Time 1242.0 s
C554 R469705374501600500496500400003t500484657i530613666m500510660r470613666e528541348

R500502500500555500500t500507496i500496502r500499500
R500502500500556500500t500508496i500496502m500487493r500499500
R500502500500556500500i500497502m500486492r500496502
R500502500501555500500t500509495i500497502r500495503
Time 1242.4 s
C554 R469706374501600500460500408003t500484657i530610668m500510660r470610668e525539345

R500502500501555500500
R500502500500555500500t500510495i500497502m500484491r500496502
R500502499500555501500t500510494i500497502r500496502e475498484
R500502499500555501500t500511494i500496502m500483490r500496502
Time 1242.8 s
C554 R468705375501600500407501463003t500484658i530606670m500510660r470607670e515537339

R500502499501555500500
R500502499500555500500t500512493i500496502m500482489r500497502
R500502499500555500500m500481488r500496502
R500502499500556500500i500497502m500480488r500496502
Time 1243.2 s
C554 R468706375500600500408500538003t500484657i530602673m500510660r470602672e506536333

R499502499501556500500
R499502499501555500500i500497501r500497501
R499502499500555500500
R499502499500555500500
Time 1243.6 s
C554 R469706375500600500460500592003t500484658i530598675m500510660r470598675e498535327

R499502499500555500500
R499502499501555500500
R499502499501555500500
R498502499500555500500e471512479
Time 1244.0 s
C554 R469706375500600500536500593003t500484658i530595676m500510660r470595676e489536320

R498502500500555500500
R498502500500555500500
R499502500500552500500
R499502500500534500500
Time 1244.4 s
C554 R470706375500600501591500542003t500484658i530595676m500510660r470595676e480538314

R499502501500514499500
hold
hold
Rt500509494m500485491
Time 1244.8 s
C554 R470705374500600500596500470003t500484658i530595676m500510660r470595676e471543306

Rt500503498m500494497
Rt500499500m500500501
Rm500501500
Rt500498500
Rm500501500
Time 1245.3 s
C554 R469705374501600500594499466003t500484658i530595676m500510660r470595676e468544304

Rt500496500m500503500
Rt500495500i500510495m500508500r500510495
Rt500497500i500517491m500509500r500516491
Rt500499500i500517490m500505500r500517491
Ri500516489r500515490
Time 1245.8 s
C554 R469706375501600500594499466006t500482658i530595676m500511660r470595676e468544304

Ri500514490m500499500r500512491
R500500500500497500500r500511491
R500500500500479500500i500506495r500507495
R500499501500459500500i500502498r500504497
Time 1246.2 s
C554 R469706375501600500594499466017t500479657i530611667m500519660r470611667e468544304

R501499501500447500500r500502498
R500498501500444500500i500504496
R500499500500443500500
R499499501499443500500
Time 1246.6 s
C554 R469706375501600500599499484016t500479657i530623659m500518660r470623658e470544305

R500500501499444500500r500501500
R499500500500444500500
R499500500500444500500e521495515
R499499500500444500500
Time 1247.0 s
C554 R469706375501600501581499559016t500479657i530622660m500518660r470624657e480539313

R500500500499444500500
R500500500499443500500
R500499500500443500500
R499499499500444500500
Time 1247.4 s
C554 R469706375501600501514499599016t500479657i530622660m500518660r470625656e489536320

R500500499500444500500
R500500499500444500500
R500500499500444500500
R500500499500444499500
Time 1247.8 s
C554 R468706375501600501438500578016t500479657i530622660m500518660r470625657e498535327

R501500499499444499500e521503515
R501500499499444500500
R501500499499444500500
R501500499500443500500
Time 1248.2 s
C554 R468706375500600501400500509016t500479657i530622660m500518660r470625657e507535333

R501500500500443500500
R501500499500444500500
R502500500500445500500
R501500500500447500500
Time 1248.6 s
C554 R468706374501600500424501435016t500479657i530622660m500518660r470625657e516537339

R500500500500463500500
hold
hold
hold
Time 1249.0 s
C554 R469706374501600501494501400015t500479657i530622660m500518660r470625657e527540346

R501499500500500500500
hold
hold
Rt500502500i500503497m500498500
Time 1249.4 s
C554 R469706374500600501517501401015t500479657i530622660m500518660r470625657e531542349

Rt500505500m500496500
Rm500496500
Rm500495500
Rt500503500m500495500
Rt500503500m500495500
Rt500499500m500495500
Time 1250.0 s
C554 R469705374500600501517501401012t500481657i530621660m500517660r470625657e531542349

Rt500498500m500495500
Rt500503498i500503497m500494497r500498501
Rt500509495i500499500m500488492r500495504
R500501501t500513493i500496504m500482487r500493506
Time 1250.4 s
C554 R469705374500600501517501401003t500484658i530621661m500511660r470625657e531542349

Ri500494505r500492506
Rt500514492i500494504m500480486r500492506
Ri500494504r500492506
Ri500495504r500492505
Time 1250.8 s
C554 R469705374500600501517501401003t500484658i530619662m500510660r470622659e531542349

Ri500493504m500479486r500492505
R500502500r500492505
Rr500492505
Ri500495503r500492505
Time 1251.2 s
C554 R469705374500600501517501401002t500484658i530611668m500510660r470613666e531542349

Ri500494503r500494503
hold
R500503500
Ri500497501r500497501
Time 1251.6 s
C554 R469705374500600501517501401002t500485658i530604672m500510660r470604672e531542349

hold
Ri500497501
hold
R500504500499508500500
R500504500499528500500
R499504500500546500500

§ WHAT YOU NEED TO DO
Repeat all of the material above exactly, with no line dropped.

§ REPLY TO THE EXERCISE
Time 1242.0 s
C554 R469705374501600500496500400003t500484657i530613666m500510660r470613666e528541348

R500502500500555500500t500507496i500496502r500499500
R500502500500556500500t500508496i500496502m500487493r500499500
R500502500500556500500i500497502m500486492r500496502
R500502500501555500500t500509495i500497502r500495503
Time 1242.4 s
C554 R469706374501600500460500408003t500484657i530610668m500510660r470610668e525539345

R500502500501555500500
R500502500500555500500t500510495i500497502m500484491r500496502
R500502499500555501500t500510494i500497502r500496502e475498484
R500502499500555501500t500511494i500496502m500483490r500496502
Time 1242.8 s
C554 R468705375501600500407501463003t500484658i530606670m500510660r470607670e515537339

R500502499501555500500
R500502499500555500500t500512493i500496502m500482489r500497502
R500502499500555500500m500481488r500496502
R500502499500556500500i500497502m500480488r500496502
Time 1243.2 s
C554 R468706375500600500408500538003t500484657i530602673m500510660r470602672e506536333

R499502499501556500500
R499502499501555500500i500497501r500497501
R499502499500555500500
R499502499500555500500
Time 1243.6 s
C554 R469706375500600500460500592003t500484658i530598675m500510660r470598675e498535327

R499502499500555500500
R499502499501555500500
R499502499501555500500
R498502499500555500500e471512479
Time 1244.0 s
C554 R469706375500600500536500593003t500484658i530595676m500510660r470595676e489536320

R498502500500555500500
R498502500500555500500
R499502500500552500500
R499502500500534500500
Time 1244.4 s
C554 R470706375500600501591500542003t500484658i530595676m500510660r470595676e480538314

R499502501500514499500
hold
hold
Rt500509494m500485491
Time 1244.8 s
C554 R470705374500600500596500470003t500484658i530595676m500510660r470595676e471543306

Rt500503498m500494497
Rt500499500m500500501
Rm500501500
Rt500498500
Rm500501500
Time 1245.3 s
C554 R469705374501600500594499466003t500484658i530595676m500510660r470595676e468544304

Rt500496500m500503500
Rt500495500i500510495m500508500r500510495
Rt500497500i500517491m500509500r500516491
Rt500499500i500517490m500505500r500517491
Ri500516489r500515490
Time 1245.8 s
C554 R469706375501600500594499466006t500482658i530595676m500511660r470595676e468544304

Ri500514490m500499500r500512491
R500500500500497500500r500511491
R500500500500479500500i500506495r500507495
R500499501500459500500i500502498r500504497
Time 1246.2 s
C554 R469706375501600500594499466017t500479657i530611667m500519660r470611667e468544304

R501499501500447500500r500502498
R500498501500444500500i500504496
R500499500500443500500
R499499501499443500500
Time 1246.6 s
C554 R469706375501600500599499484016t500479657i530623659m500518660r470623658e470544305

R500500501499444500500r500501500
R499500500500444500500
R499500500500444500500e521495515
R499499500500444500500
Time 1247.0 s
C554 R469706375501600501581499559016t500479657i530622660m500518660r470624657e480539313

R500500500499444500500
R500500500499443500500
R500499500500443500500
R499499499500444500500
Time 1247.4 s
C554 R469706375501600501514499599016t500479657i530622660m500518660r470625656e489536320

R500500499500444500500
R500500499500444500500
R500500499500444500500
R500500499500444499500
Time 1247.8 s
C554 R468706375501600501438500578016t500479657i530622660m500518660r470625657e498535327

R501500499499444499500e521503515
R501500499499444500500
R501500499499444500500
R501500499500443500500
Time 1248.2 s
C554 R468706375500600501400500509016t500479657i530622660m500518660r470625657e507535333

R501500500500443500500
R501500499500444500500
R502500500500445500500
R501500500500447500500
Time 1248.6 s
C554 R468706374501600500424501435016t500479657i530622660m500518660r470625657e516537339

R500500500500463500500
hold
hold
hold
Time 1249.0 s
C554 R469706374501600501494501400015t500479657i530622660m500518660r470625657e527540346

R501499500500500500500
hold
hold
Rt500502500i500503497m500498500
Time 1249.4 s
C554 R469706374500600501517501401015t500479657i530622660m500518660r470625657e531542349

Rt500505500m500496500
Rm500496500
Rm500495500
Rt500503500m500495500
Rt500503500m500495500
Rt500499500m500495500
Time 1250.0 s
C554 R469705374500600501517501401012t500481657i530621660m500517660r470625657e531542349

Rt500498500m500495500
Rt500503498i500503497m500494497r500498501
Rt500509495i500499500m500488492r500495504
R500501501t500513493i500496504m500482487r500493506
Time 1250.4 s
C554 R469705374500600501517501401003t500484658i530621661m500511660r470625657e531542349

Ri500494505r500492506
Rt500514492i500494504m500480486r500492506
Ri500494504r500492506
Ri500495504r500492505
Time 1250.8 s
C554 R469705374500600501517501401003t500484658i530619662m500510660r470622659e531542349

Ri500493504m500479486r500492505
R500502500r500492505
Rr500492505
Ri500495503r500492505
Time 1251.2 s
C554 R469705374500600501517501401002t500484658i530611668m500510660r470613666e531542349

Ri500494503r500494503
hold
R500503500
Ri500497501r500497501
Time 1251.6 s
C554 R469705374500600501517501401002t500485658i530604672m500510660r470604672e531542349

hold
Ri500497501
hold
R500504500499508500500
R500504500499528500500
R499504500500546500500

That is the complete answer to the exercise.